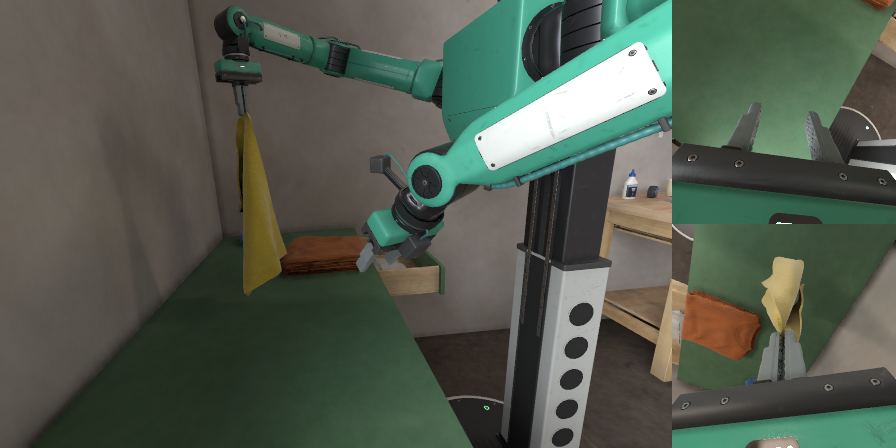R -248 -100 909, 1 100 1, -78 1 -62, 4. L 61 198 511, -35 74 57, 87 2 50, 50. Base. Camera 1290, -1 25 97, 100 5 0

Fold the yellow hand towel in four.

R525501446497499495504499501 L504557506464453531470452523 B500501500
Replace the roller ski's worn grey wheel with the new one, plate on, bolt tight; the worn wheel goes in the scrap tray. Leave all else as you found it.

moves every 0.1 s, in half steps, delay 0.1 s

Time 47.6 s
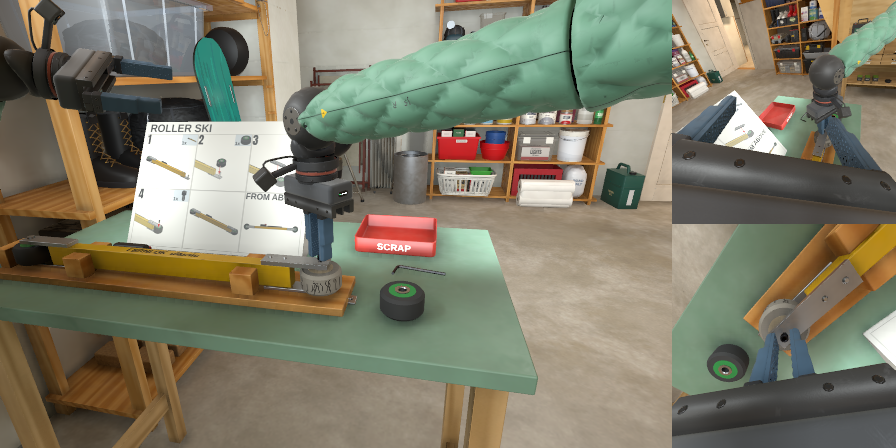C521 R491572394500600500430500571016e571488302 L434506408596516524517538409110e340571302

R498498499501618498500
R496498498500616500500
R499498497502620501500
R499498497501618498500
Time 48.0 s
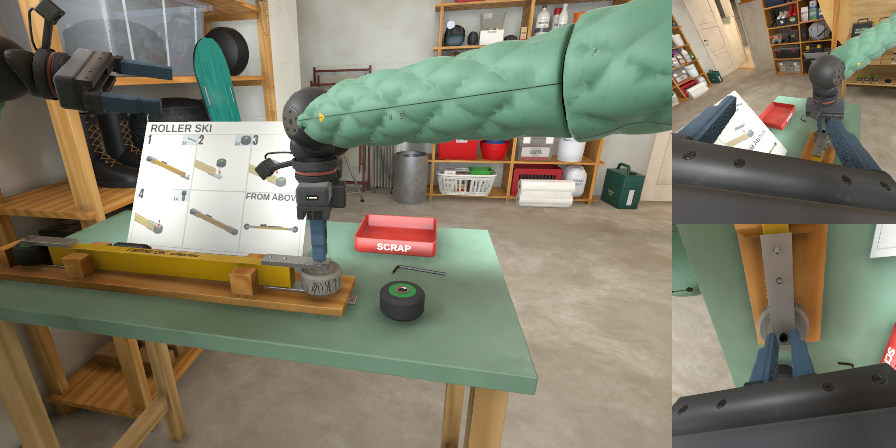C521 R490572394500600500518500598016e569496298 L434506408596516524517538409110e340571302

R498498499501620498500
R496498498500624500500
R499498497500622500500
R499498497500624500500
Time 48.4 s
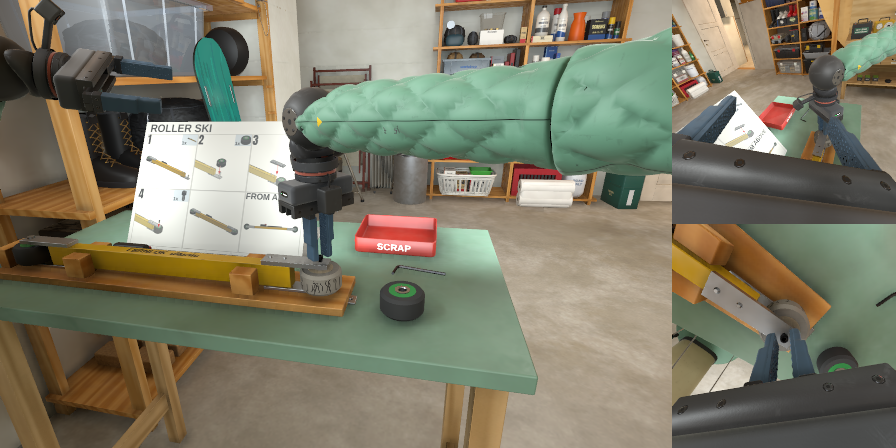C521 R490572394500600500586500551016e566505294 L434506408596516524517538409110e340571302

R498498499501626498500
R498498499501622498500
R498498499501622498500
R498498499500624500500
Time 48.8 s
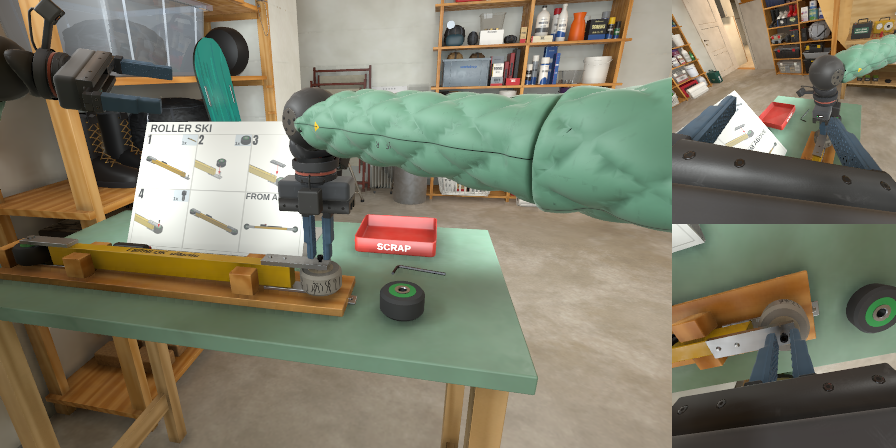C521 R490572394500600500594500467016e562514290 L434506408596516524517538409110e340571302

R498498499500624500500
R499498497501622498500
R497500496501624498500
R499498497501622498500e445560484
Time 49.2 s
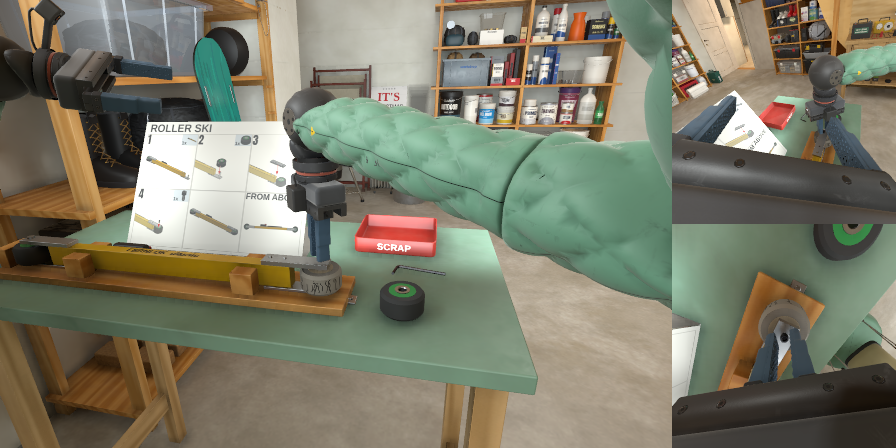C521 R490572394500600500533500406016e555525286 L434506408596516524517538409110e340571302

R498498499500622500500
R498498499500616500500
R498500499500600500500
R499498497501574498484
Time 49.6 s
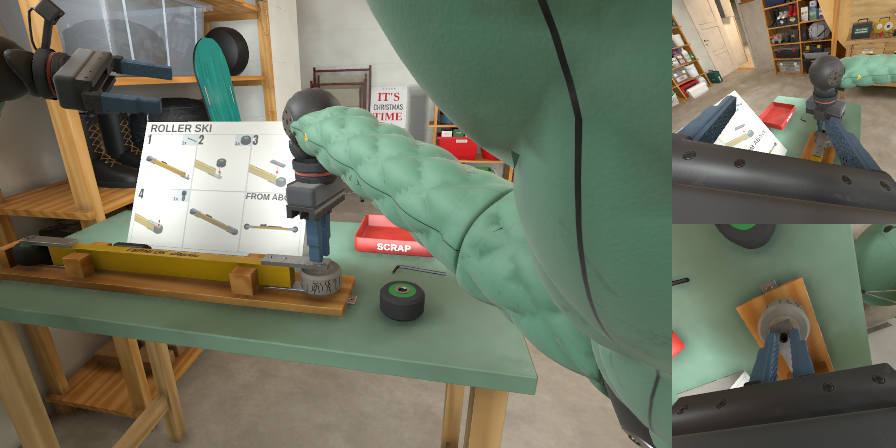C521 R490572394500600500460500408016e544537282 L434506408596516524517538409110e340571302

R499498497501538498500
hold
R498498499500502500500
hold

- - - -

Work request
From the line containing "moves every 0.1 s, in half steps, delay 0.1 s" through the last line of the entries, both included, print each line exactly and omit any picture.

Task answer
moves every 0.1 s, in half steps, delay 0.1 s

Time 47.6 s
C521 R491572394500600500430500571016e571488302 L434506408596516524517538409110e340571302

R498498499501618498500
R496498498500616500500
R499498497502620501500
R499498497501618498500
Time 48.0 s
C521 R490572394500600500518500598016e569496298 L434506408596516524517538409110e340571302

R498498499501620498500
R496498498500624500500
R499498497500622500500
R499498497500624500500
Time 48.4 s
C521 R490572394500600500586500551016e566505294 L434506408596516524517538409110e340571302

R498498499501626498500
R498498499501622498500
R498498499501622498500
R498498499500624500500
Time 48.8 s
C521 R490572394500600500594500467016e562514290 L434506408596516524517538409110e340571302

R498498499500624500500
R499498497501622498500
R497500496501624498500
R499498497501622498500e445560484
Time 49.2 s
C521 R490572394500600500533500406016e555525286 L434506408596516524517538409110e340571302

R498498499500622500500
R498498499500616500500
R498500499500600500500
R499498497501574498484
Time 49.6 s
C521 R490572394500600500460500408016e544537282 L434506408596516524517538409110e340571302

R499498497501538498500
hold
R498498499500502500500
hold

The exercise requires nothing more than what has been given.